Carnival Films, which produces the Emmy-award winning Downton Abbey, will develop the as-yet untitled series. “Carnival has been talking to Magnum about this project for quite a long time,” Magnum’s Executive Director David Kogan says. “We get approached on a regular basis by people who want to do films, drama, historical documentaries, or fly-on-the-wall documentaries. When I came in as Executive Director and with my background in television [as global managing director of Reuters Television], I was very interested in [Carnival's idea].”

Earlier this year, Kogan negotiated a proposal that “was fair to all parties,” before presenting it to the photo agency’s members at the annual general meeting in July. “Our photographers and the estates of our four founders [Robert Capa, Henri Cartier-Bresson, George Rodger and David ‘Chim’ Seymour] were very happy to work with Carnival because it has a very good reputation,” Kogan tells TIME.
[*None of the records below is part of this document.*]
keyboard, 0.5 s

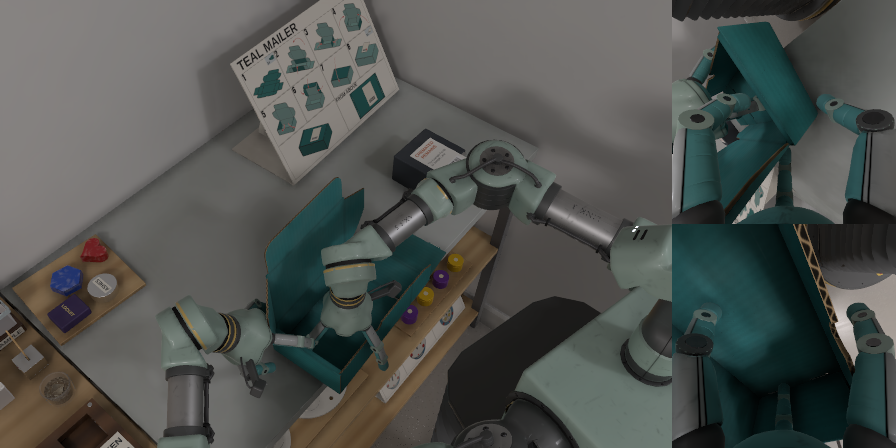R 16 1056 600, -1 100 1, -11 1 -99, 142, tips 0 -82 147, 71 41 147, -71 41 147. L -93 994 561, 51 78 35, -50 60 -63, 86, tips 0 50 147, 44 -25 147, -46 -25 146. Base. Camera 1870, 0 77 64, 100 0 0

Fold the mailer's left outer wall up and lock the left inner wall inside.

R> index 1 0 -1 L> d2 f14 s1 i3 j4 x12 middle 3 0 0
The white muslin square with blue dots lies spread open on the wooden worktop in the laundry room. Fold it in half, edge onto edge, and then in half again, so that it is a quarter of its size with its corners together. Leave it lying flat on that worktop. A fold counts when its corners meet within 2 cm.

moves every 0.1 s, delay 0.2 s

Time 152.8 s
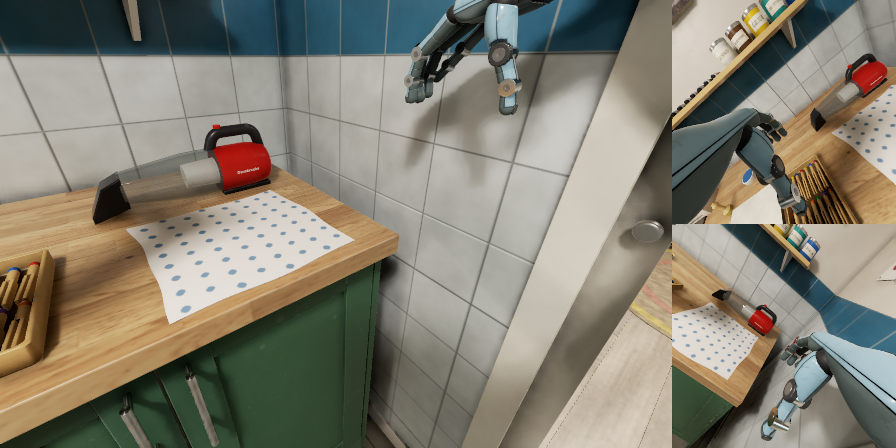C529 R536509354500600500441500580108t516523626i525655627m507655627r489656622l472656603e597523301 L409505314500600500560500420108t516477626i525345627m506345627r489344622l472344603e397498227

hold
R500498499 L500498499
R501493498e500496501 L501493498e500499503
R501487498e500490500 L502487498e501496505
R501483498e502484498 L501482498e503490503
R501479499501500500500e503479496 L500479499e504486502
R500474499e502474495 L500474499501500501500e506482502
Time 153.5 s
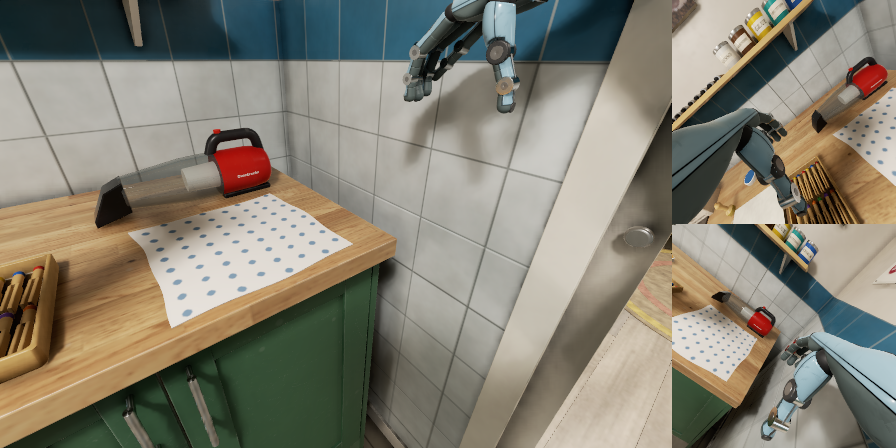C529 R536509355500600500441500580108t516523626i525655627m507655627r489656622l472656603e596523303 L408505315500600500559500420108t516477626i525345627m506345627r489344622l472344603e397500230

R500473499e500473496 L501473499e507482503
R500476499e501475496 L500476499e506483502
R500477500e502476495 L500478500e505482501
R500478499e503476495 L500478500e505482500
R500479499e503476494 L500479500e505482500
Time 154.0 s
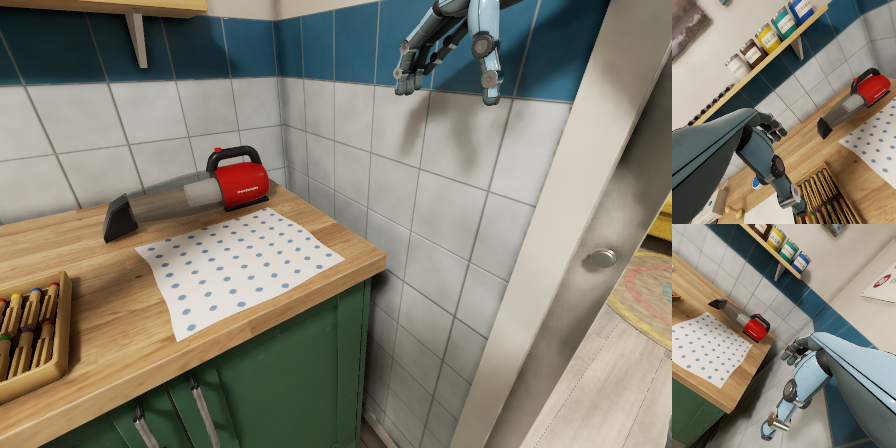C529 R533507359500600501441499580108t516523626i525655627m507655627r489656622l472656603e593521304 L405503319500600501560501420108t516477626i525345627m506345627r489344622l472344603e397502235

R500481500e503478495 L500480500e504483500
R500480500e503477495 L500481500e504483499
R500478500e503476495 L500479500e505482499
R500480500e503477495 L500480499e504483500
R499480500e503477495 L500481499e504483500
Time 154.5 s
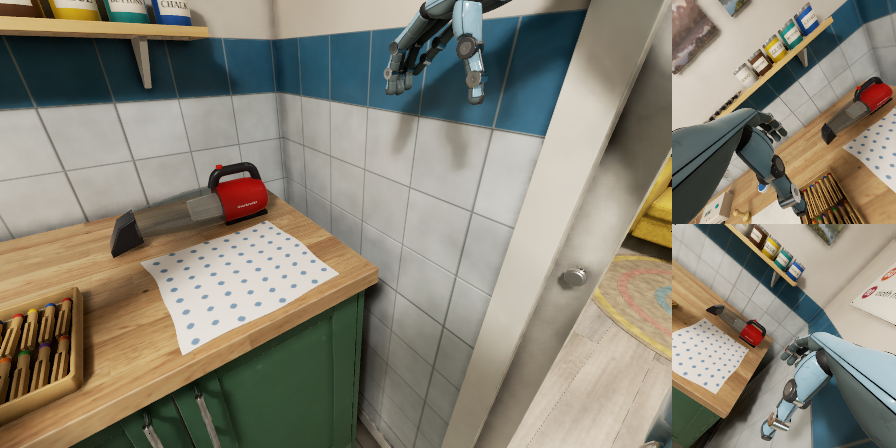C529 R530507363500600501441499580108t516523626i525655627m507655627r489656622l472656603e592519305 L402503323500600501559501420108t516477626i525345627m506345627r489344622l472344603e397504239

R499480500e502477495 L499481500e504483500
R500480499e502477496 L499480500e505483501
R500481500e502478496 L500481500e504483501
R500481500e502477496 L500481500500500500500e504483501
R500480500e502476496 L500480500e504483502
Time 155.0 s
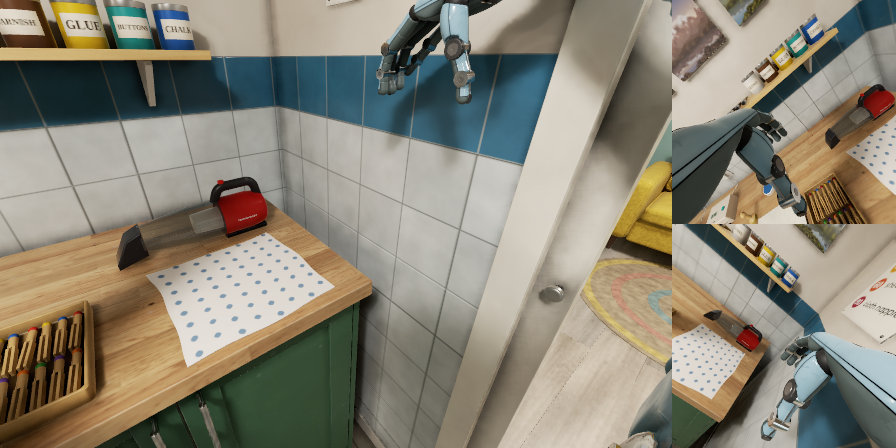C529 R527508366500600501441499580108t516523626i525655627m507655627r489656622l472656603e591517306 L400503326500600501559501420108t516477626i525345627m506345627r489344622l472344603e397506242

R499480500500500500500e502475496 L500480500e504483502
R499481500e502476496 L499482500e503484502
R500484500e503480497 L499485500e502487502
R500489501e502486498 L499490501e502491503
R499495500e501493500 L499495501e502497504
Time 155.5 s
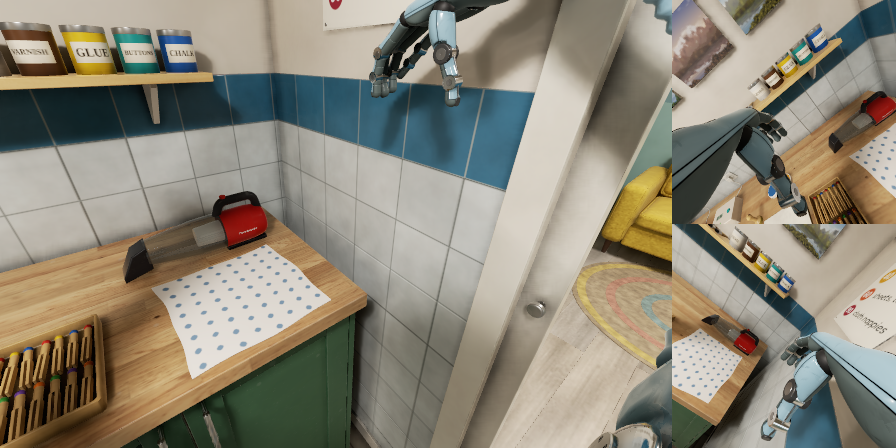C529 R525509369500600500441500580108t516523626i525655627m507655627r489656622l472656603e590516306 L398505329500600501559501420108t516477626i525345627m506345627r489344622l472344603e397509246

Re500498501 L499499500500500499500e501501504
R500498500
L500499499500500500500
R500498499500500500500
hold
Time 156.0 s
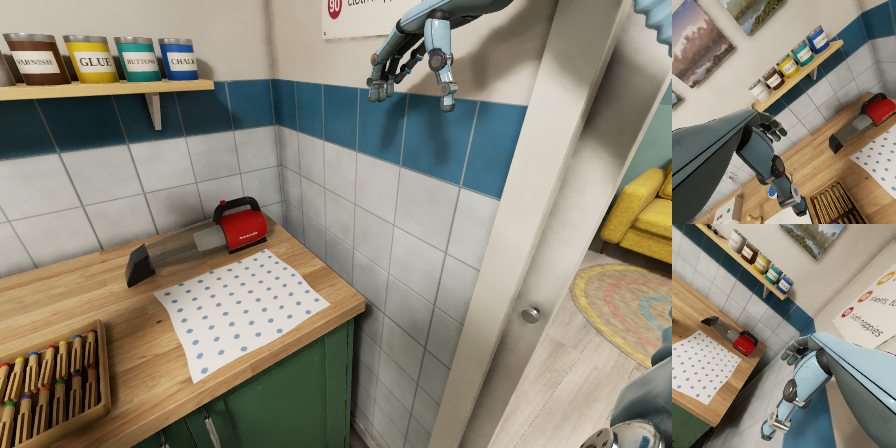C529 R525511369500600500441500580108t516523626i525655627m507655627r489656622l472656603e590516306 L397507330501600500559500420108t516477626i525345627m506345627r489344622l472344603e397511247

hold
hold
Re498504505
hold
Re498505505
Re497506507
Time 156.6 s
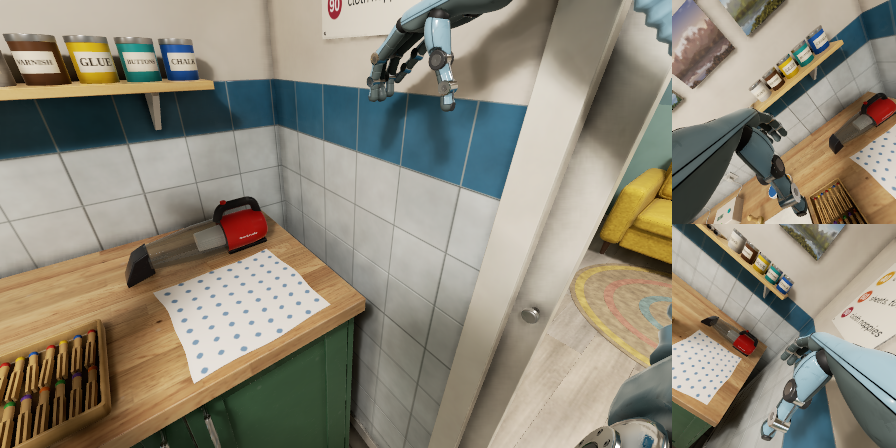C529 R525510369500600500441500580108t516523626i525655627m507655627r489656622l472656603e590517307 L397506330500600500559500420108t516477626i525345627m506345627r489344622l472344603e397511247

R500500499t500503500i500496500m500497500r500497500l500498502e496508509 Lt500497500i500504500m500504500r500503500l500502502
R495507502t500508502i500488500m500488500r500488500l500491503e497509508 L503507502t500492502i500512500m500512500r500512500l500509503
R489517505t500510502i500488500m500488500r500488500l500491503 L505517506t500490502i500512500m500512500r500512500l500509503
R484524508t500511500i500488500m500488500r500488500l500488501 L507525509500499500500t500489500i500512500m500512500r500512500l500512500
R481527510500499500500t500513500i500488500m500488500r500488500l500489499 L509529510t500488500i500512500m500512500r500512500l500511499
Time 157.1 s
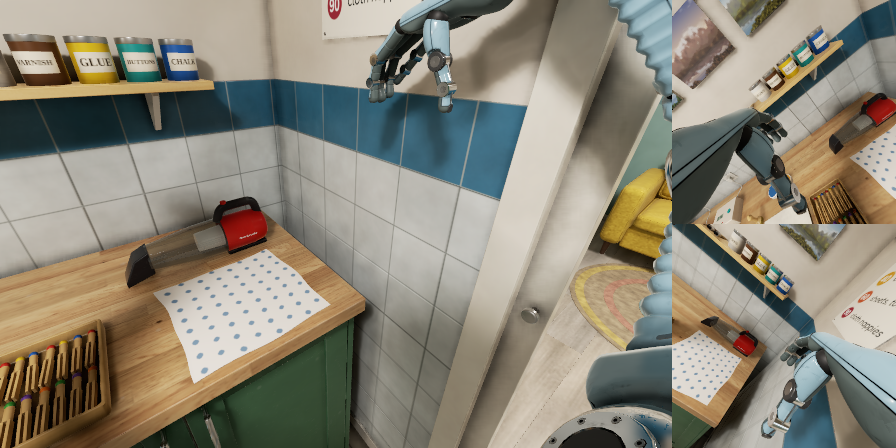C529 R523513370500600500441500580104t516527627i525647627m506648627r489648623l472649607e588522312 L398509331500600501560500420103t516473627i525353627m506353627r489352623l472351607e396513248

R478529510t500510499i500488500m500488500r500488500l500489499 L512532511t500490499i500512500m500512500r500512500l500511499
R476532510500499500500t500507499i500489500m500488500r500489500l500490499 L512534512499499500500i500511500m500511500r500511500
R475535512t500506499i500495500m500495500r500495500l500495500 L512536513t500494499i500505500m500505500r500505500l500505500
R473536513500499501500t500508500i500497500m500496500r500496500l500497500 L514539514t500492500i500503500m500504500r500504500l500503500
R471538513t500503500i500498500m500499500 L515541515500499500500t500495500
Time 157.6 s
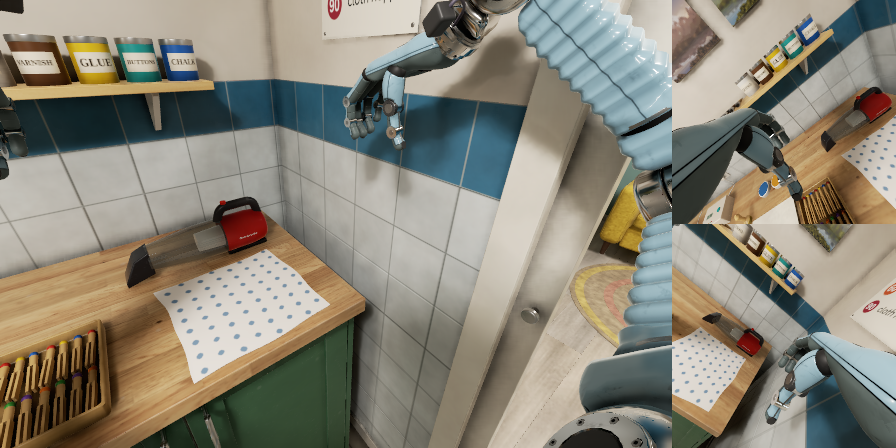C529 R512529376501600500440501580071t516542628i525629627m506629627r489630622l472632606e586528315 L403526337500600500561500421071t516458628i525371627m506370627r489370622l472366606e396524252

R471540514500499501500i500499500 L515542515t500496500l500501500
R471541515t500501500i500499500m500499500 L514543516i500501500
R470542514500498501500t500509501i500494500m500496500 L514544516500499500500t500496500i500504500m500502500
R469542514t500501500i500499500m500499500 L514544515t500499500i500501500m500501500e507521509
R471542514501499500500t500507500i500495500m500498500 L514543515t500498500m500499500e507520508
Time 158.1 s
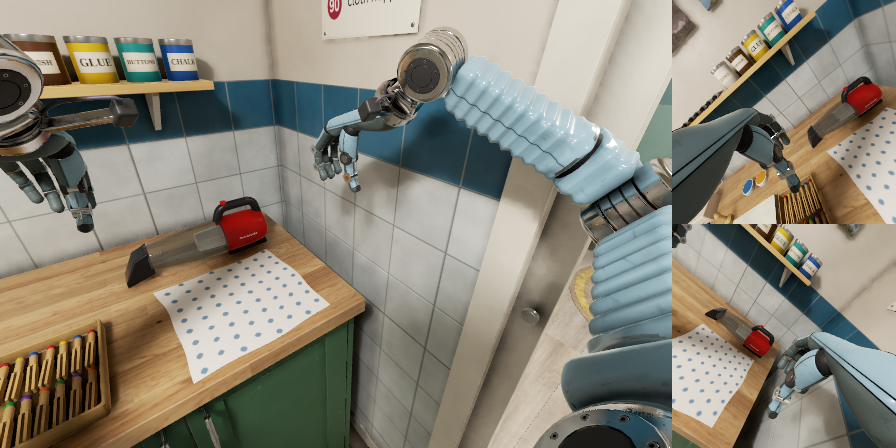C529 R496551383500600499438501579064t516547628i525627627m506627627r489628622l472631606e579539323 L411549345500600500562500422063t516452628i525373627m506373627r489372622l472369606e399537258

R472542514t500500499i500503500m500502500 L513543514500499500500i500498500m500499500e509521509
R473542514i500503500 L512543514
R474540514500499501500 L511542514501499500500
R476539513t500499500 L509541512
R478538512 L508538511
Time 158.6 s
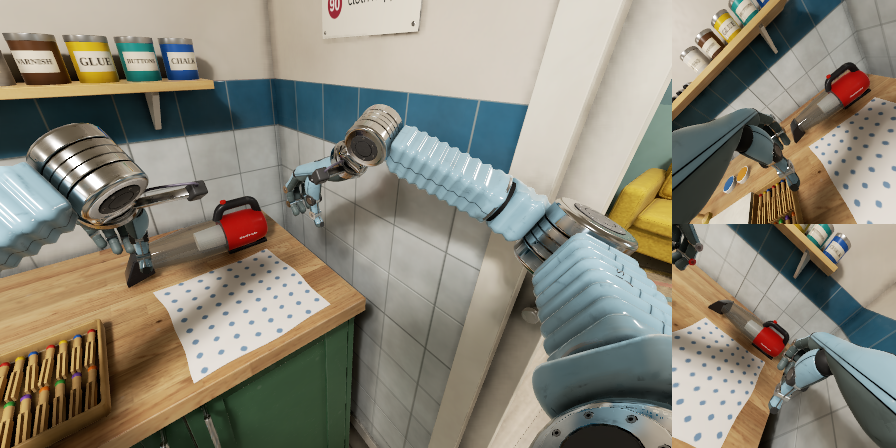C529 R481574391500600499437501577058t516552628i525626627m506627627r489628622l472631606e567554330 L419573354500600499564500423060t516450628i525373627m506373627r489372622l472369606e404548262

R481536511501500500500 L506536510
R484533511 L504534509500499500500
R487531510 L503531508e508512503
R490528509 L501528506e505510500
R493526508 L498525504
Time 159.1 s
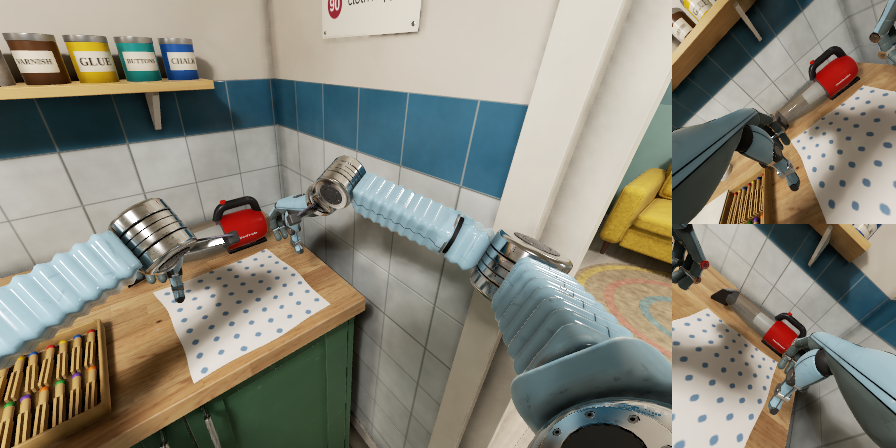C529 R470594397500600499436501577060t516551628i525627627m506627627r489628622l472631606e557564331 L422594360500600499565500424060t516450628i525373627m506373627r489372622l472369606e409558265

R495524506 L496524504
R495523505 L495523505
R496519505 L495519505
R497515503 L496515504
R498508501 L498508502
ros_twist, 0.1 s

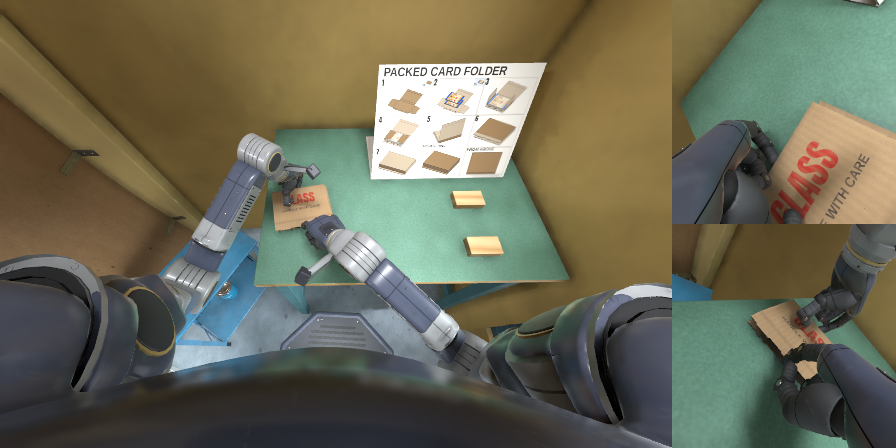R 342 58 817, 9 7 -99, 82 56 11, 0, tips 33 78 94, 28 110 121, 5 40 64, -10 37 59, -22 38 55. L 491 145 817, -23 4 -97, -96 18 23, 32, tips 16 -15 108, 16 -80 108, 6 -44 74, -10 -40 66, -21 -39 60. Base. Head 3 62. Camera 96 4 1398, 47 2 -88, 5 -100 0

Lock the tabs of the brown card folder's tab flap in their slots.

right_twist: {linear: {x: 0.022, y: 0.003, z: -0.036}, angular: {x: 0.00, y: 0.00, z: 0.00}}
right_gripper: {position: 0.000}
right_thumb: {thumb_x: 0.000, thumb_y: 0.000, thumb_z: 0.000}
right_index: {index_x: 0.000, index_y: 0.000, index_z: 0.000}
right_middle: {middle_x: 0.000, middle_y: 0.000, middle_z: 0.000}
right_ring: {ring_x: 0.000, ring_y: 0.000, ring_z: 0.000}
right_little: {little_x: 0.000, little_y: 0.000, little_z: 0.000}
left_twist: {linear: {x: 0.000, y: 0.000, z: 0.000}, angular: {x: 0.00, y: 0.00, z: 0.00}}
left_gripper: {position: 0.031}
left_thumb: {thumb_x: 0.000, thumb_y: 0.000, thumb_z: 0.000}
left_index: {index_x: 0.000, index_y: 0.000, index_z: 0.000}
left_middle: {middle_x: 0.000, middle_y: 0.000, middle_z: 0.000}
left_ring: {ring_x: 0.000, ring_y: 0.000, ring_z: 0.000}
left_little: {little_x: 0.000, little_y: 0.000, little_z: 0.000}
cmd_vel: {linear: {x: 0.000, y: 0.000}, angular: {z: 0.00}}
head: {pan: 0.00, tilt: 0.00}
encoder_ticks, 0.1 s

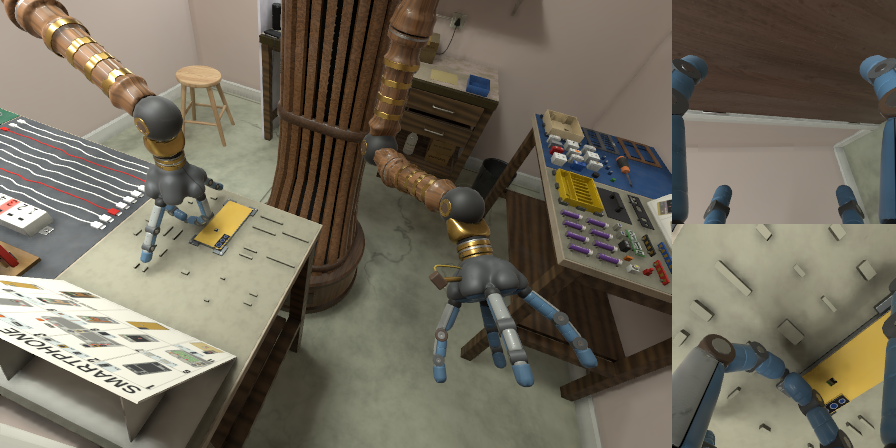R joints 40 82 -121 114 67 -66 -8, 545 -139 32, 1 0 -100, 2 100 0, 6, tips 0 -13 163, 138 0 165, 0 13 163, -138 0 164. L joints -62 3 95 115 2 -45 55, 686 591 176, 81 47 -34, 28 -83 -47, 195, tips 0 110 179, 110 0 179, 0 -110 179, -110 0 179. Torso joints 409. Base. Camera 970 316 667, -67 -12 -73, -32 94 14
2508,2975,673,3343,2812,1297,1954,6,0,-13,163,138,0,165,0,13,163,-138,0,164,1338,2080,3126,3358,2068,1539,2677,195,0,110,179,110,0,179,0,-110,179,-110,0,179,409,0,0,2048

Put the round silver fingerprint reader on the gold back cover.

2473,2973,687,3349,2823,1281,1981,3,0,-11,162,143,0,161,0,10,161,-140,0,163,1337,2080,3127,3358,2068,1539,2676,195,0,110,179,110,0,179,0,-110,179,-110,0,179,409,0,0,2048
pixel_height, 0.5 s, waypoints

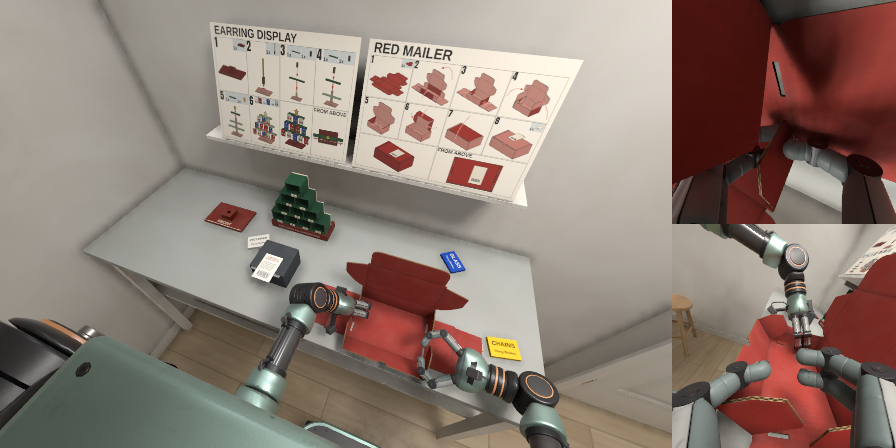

From left to right: David 'Chim' Seymour, Werner Bischof (in the background) and Robert Capa (pointing his finger) in Magnum Photos' Paris office in 1947. Magnum Collection / Magnum Photos

The drama series, which won’t air until 2017, will follow the founders’ early days at the helm of the Paris-based agency. “Courageous, passionate, idealistic, inquisitive, these men set out to capture the world that survived [World War II],” says Carnival Films in a press release. “With cameras in hand and private lives often in turmoil, Magnum’s photographers sacrificed everything to capture history through the lens.”

Magnum’s staff will help the producers remain faithful to the events that shaped the lives of some of the world’s greatest photographers. But, adds Kogan, “this is a television drama series,” and viewers should expect changes in how these events will be depicted on screen. “[Still], we are confident that it will be handled in a way that is respectful and that it will reflect our values and our stories.”

The series comes as Magnum has been working to enhance its profile and reassert its relevance at a time when billion of digital pictures are made around the world by amateurs and professionals, alike. “We hope it will remind people of what Magnum stands for,” says Kogan. “Anybody who works in the news business knows that Magnum has this great news history. Magnum is still very active today and it’s still doing good work, so in this digital age people should be reminded that Magnum stands for something important.”